Does Ranked-Choice Voting Really Work?

All else equal, it would be good to reduce divisive partisanship in politics and to get elected officials who are more generally representative of their constituents' views. At least it seems like that would be good. Upon typing it I immediately have my doubts that I can both defend those goals as meaningful and desirable. And even if I can, it might be ridiculous on its face with the "all else equal" qualifier being impossible.

After all, all else equal, I would love to be worth $100 billion.

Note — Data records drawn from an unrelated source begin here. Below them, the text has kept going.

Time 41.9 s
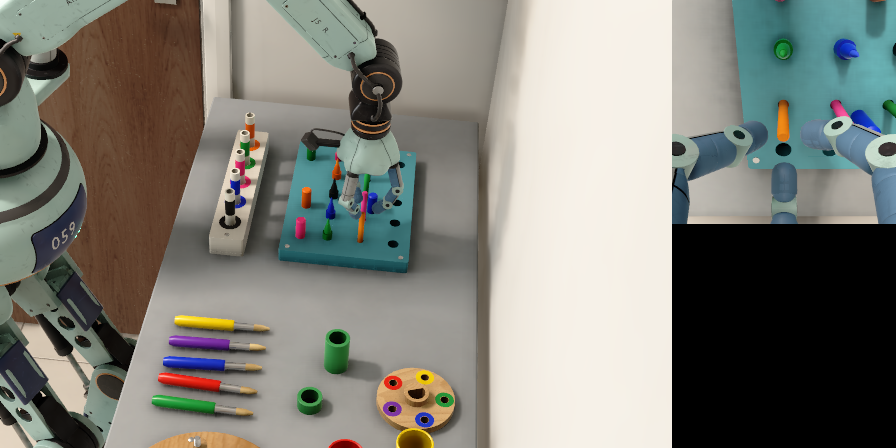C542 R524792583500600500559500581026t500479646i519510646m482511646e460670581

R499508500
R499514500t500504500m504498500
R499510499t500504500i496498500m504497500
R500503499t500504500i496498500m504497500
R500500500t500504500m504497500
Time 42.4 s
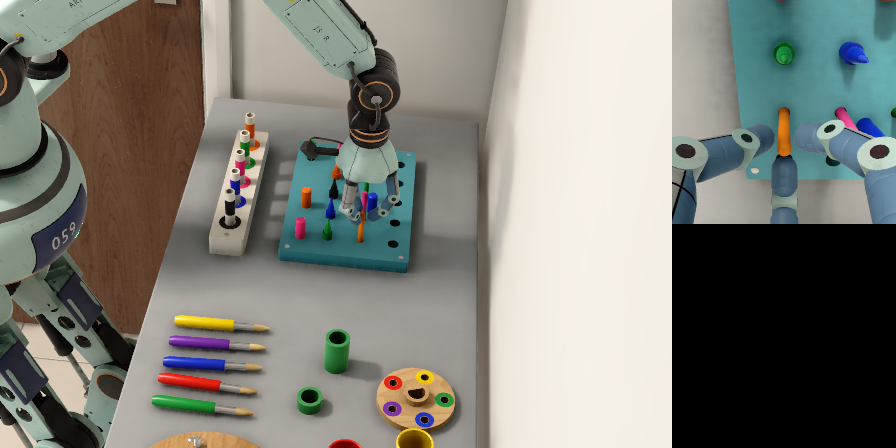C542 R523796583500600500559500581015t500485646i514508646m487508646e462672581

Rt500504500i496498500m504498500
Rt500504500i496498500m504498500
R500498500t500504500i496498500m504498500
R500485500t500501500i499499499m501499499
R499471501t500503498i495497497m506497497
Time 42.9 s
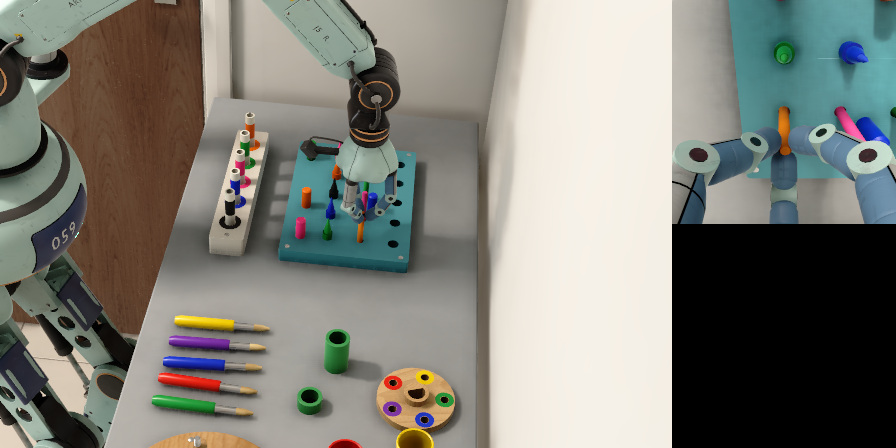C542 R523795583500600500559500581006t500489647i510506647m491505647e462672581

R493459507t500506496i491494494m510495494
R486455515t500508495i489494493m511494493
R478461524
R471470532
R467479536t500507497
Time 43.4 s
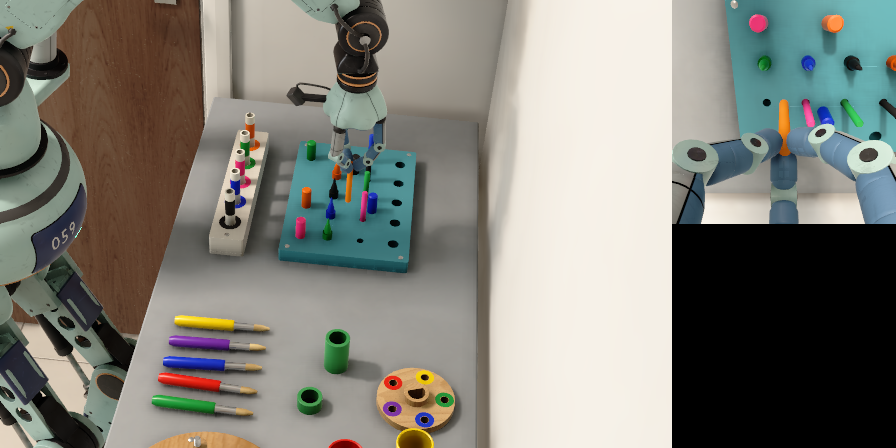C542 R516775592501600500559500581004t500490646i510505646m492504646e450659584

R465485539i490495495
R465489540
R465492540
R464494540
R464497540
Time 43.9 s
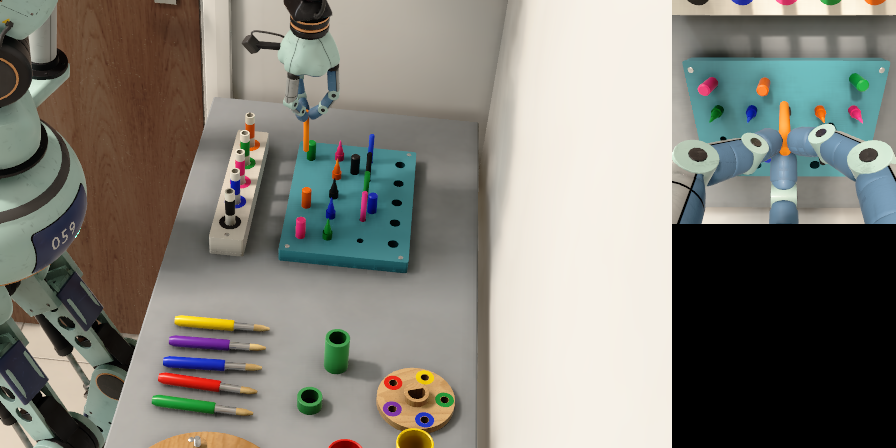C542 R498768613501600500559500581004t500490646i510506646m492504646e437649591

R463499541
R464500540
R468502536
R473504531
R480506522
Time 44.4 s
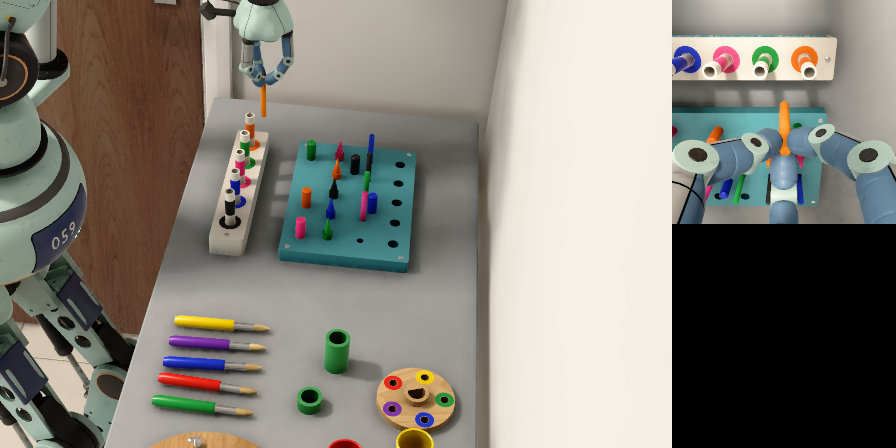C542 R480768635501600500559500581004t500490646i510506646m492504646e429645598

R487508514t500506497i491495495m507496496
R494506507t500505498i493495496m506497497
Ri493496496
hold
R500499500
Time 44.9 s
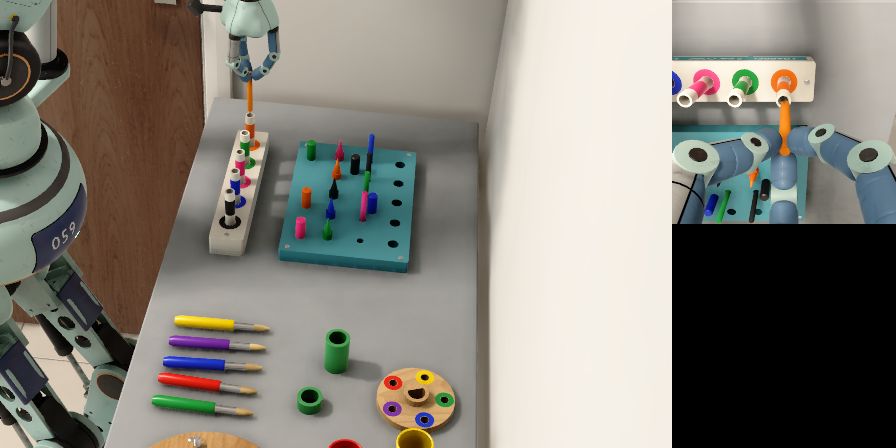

Regardless, let's briefly explore one possible method of improving elections, ranked-choice voting (RCV); aka, instant-runoff voting. From Ballotpedia ranked-choice voting is
an electoral system in which voters rank candidates by preference on their ballots. If a candidate wins a majority of first-preference votes, he or she is declared the winner. If no candidate wins a majority of first-preference votes, the candidate with the fewest first-preference votes is eliminated. First-preference votes cast for the failed candidate are eliminated, lifting the second-preference choices indicated on those ballots. A new tally is conducted to determine whether any candidate has won a majority of the adjusted votes. The process is repeated until a candidate wins an outright majority.
Let me state up front that I very much like this as something that might help break the two-party duopoly that corruptly prevails in America today. This is a goal that isn't necessarily in line with the reasoning that RCV could reduce divisiveness, etc., but I think it is consistent with those goals. 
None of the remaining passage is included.